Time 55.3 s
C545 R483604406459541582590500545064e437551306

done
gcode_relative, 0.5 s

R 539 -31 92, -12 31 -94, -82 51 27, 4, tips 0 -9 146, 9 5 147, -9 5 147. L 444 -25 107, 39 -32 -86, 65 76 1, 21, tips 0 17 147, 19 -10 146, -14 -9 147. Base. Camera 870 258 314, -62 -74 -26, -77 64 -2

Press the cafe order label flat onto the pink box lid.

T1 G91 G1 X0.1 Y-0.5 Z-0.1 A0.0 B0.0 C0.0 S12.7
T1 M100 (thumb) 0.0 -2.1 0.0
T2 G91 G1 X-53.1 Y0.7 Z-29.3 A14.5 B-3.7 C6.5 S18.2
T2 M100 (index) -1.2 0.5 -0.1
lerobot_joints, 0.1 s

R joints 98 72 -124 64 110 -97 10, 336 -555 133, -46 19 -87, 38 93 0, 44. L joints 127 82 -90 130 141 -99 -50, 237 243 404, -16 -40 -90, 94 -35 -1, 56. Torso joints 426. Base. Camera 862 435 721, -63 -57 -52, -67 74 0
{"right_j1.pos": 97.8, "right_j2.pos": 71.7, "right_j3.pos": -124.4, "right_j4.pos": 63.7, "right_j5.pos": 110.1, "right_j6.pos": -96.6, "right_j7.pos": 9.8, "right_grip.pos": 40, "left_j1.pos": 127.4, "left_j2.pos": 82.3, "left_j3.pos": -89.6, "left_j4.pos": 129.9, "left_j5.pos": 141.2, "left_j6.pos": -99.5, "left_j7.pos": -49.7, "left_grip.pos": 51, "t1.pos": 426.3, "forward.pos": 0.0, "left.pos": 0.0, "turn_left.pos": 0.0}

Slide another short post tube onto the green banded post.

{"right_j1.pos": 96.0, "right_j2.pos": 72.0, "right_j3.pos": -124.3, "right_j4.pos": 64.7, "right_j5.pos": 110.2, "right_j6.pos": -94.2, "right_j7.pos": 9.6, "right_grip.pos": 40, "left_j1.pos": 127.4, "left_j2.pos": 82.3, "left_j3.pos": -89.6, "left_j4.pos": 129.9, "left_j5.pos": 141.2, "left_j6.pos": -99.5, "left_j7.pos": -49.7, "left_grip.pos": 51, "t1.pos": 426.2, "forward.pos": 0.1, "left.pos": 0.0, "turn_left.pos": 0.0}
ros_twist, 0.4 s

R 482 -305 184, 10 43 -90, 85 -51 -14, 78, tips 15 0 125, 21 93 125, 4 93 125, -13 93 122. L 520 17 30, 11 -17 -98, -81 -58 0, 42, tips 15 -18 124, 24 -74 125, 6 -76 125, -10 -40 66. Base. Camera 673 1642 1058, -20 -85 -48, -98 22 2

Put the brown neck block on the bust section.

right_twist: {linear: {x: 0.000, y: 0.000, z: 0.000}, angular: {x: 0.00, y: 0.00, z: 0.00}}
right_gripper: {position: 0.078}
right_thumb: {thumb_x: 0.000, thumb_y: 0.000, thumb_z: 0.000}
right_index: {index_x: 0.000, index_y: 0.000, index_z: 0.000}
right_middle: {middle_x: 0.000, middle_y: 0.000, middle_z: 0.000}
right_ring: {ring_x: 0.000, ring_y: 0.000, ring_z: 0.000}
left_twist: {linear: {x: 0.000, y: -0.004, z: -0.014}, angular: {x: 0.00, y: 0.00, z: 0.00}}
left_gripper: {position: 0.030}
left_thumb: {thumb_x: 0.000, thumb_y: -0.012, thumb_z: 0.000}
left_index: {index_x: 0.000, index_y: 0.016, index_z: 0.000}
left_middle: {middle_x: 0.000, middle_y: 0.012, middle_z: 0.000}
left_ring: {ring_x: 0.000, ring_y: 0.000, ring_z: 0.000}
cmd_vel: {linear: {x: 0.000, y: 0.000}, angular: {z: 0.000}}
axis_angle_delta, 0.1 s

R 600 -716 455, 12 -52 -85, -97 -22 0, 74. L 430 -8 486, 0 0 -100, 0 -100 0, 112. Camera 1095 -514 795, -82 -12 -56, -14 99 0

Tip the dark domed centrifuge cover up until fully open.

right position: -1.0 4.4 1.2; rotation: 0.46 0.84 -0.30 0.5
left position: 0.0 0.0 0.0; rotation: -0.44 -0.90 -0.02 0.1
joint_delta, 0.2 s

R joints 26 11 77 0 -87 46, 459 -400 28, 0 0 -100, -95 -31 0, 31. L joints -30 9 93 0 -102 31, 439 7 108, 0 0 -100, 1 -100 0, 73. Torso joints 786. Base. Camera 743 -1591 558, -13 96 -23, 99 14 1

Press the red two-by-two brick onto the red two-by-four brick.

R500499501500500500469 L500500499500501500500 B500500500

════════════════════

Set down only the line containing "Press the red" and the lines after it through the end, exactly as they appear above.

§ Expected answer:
Press the red two-by-two brick onto the red two-by-four brick.

R500499501500500500469 L500500499500501500500 B500500500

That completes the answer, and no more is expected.